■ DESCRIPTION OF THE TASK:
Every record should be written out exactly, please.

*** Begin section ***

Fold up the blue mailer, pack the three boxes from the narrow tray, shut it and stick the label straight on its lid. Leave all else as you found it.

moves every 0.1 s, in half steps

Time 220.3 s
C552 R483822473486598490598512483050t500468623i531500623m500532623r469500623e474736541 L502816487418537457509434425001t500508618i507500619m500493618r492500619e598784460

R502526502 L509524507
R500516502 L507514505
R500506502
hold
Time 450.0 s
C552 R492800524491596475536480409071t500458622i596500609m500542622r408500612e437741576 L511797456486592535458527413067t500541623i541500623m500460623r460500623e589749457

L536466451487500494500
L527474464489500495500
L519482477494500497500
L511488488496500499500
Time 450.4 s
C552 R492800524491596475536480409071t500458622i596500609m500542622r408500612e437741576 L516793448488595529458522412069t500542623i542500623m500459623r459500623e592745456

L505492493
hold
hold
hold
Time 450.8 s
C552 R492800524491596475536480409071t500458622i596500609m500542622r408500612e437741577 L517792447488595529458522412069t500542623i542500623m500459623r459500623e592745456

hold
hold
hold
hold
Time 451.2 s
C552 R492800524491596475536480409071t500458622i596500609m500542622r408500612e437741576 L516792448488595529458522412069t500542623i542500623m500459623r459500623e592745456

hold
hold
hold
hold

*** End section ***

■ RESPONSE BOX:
Fold up the blue mailer, pack the three boxes from the narrow tray, shut it and stick the label straight on its lid. Leave all else as you found it.

moves every 0.1 s, in half steps

Time 220.3 s
C552 R483822473486598490598512483050t500468623i531500623m500532623r469500623e474736541 L502816487418537457509434425001t500508618i507500619m500493618r492500619e598784460

R502526502 L509524507
R500516502 L507514505
R500506502
hold
Time 450.0 s
C552 R492800524491596475536480409071t500458622i596500609m500542622r408500612e437741576 L511797456486592535458527413067t500541623i541500623m500460623r460500623e589749457

L536466451487500494500
L527474464489500495500
L519482477494500497500
L511488488496500499500
Time 450.4 s
C552 R492800524491596475536480409071t500458622i596500609m500542622r408500612e437741576 L516793448488595529458522412069t500542623i542500623m500459623r459500623e592745456

L505492493
hold
hold
hold
Time 450.8 s
C552 R492800524491596475536480409071t500458622i596500609m500542622r408500612e437741577 L517792447488595529458522412069t500542623i542500623m500459623r459500623e592745456

hold
hold
hold
hold
Time 451.2 s
C552 R492800524491596475536480409071t500458622i596500609m500542622r408500612e437741576 L516792448488595529458522412069t500542623i542500623m500459623r459500623e592745456

hold
hold
hold
hold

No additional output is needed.